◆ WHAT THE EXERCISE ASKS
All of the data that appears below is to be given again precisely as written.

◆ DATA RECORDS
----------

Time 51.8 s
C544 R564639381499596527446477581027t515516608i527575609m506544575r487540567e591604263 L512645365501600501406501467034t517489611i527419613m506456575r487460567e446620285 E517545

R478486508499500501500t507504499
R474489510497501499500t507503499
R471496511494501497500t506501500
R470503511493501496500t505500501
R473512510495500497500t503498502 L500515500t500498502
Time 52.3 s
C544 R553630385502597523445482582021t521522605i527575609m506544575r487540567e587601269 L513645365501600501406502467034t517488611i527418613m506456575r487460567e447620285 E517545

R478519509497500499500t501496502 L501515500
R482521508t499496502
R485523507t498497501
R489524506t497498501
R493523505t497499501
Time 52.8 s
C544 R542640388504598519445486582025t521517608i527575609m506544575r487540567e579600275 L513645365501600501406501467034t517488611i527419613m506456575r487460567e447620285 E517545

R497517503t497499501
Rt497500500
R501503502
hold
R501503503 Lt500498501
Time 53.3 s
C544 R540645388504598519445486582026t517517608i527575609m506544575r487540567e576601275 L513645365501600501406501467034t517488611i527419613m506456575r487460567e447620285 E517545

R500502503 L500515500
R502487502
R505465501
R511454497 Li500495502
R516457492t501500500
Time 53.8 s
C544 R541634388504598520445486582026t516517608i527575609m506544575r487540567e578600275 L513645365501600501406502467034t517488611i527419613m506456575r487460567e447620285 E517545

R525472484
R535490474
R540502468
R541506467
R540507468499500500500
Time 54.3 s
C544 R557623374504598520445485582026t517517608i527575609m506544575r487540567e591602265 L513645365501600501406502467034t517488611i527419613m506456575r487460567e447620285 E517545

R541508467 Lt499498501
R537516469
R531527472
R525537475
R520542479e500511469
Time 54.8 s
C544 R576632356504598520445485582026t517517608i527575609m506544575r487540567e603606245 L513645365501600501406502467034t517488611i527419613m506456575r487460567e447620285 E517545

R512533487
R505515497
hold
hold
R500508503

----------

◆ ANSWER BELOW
Time 51.8 s
C544 R564639381499596527446477581027t515516608i527575609m506544575r487540567e591604263 L512645365501600501406501467034t517489611i527419613m506456575r487460567e446620285 E517545

R478486508499500501500t507504499
R474489510497501499500t507503499
R471496511494501497500t506501500
R470503511493501496500t505500501
R473512510495500497500t503498502 L500515500t500498502
Time 52.3 s
C544 R553630385502597523445482582021t521522605i527575609m506544575r487540567e587601269 L513645365501600501406502467034t517488611i527418613m506456575r487460567e447620285 E517545

R478519509497500499500t501496502 L501515500
R482521508t499496502
R485523507t498497501
R489524506t497498501
R493523505t497499501
Time 52.8 s
C544 R542640388504598519445486582025t521517608i527575609m506544575r487540567e579600275 L513645365501600501406501467034t517488611i527419613m506456575r487460567e447620285 E517545

R497517503t497499501
Rt497500500
R501503502
hold
R501503503 Lt500498501
Time 53.3 s
C544 R540645388504598519445486582026t517517608i527575609m506544575r487540567e576601275 L513645365501600501406501467034t517488611i527419613m506456575r487460567e447620285 E517545

R500502503 L500515500
R502487502
R505465501
R511454497 Li500495502
R516457492t501500500
Time 53.8 s
C544 R541634388504598520445486582026t516517608i527575609m506544575r487540567e578600275 L513645365501600501406502467034t517488611i527419613m506456575r487460567e447620285 E517545

R525472484
R535490474
R540502468
R541506467
R540507468499500500500
Time 54.3 s
C544 R557623374504598520445485582026t517517608i527575609m506544575r487540567e591602265 L513645365501600501406502467034t517488611i527419613m506456575r487460567e447620285 E517545

R541508467 Lt499498501
R537516469
R531527472
R525537475
R520542479e500511469
Time 54.8 s
C544 R576632356504598520445485582026t517517608i527575609m506544575r487540567e603606245 L513645365501600501406502467034t517488611i527419613m506456575r487460567e447620285 E517545

R512533487
R505515497
hold
hold
R500508503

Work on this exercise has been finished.